Work on this revision began in 1989 with ninety translators; it was published in July 1996, 25 years after the publication of The Living Bible. Advanced reader copies of the Epistle to the Romans were originally printed as the New Living Version, but eventually renamed the New Living Translation to avoid confusion between this new work and The Living Bible. NLV is still used to identify the New Living Translation in ONIX for Books. Soon after that, a new revision was begun and The Second Edition of the NLT (also called the NLTse) was released in 2004. A revision in 2007 comprised mostly minor textual or footnote changes. Other revisions were released in 2013 and 2015 with minor changes throughout.

In 2016, Tyndale House Publishers, the Conference of Catholic Bishops of India Commission for Bible, ATC Publishers Bengaluru, and twelve Biblical scholars collaborated to prepare a New Living Translation Catholic Edition. After reviewing the changes introduced in the Catholic edition, Tyndale subsequently approved and adopted the Indian Bishops' edits into the main body of the 2015 edition, where they appear in all subsequent editions, Protestant and Catholic alike.

== Translation properties ==
The New Living Translation is (according to its publisher) intended to be easily accessible to readers of modern English. As part of this effort:
- Weights and measures, money, dates and times, etc., are described in modern terms, with footnotes giving the literal translation. For example, John 6:7 reads: "Philip replied, 'Even if we worked for months, we wouldn't have enough money to feed them, with a note that the Greek text reads "Two hundred denarii would not be enough" and an explanation that a denarius was equivalent to a laborer's full day's wage.
- Some phrases are translated into contemporary English; e.g. "they beat their breasts" (Luke 23:48) is translated as "They went home in deep sorrow", again with footnotes providing more literal interpretations.
- Gender-inclusive language is used where the editors believed that it was appropriate, thus ἀδελφοί (adelphoi) is translated "brothers and sisters".

== Circulation ==
In July 2008, the NLT gained the No. 1 spot in unit sales, unseating the NIV for the first time in over two decades. According to the Christian Booksellers Association (as of March 2014), the NLT is the second most popular Bible translation based on unit sales, and the fourth most popular based on sales numbers.

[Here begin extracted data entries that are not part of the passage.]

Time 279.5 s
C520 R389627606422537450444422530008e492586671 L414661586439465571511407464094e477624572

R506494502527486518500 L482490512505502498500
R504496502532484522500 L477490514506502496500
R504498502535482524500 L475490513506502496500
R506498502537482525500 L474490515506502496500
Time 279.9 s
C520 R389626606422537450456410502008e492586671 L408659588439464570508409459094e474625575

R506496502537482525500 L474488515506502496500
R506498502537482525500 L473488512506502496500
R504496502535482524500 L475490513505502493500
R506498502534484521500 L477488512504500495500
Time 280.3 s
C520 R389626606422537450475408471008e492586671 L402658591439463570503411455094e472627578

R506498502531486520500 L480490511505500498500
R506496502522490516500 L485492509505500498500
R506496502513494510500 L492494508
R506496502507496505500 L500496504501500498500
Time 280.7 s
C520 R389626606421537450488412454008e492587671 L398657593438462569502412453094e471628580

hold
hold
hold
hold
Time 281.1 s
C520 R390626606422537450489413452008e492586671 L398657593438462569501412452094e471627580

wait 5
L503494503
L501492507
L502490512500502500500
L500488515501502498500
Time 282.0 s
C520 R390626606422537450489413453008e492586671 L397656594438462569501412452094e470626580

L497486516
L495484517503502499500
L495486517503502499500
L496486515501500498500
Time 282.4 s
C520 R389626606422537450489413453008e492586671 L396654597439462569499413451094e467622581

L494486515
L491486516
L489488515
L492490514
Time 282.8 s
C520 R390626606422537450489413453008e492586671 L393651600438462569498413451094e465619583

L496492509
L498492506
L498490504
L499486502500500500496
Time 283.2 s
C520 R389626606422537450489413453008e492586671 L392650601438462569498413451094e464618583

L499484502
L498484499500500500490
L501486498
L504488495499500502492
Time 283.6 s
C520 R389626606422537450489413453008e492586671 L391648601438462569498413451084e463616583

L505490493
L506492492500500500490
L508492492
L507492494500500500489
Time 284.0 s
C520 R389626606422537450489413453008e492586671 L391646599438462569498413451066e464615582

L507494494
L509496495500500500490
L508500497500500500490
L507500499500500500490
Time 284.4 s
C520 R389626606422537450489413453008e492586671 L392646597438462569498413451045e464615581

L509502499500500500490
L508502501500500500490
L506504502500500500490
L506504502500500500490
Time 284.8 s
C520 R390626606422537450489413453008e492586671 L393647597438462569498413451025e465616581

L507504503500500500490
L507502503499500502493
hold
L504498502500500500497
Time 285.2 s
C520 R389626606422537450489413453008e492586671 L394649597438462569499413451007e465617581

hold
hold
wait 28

A Roman Catholic edition of the NLT with the Deuterocanon was published by ATC Publications in Bangalore, India. The NLT Catholic Edition (NLTCE) was granted an imprimatur by Oswald Cardinal Gracias, Archbishop of Bombay and President of the Council of Catholic Bishops of India. It was later released in North America as the Catholic Holy Bible Reader's Edition on October 17, 2017. Although the imprimatur does not extend to use of the NLTCE in the liturgy, it has been officially approved by the Catholic Church for private study and devotional use.

The NLT is available in numerous editions as well as numerous study Bible editions, including: The Life Application Study Bible, The Life Recovery Bible, The NLT Study Bible, and the NLT Illustrated Study Bible. The Cornerstone Biblical Commentary series uses the second-edition NLT text as its base. In June 2017, the Africa Study Bible, edited by Africa International University dean John Jusu, was offered to African English readers.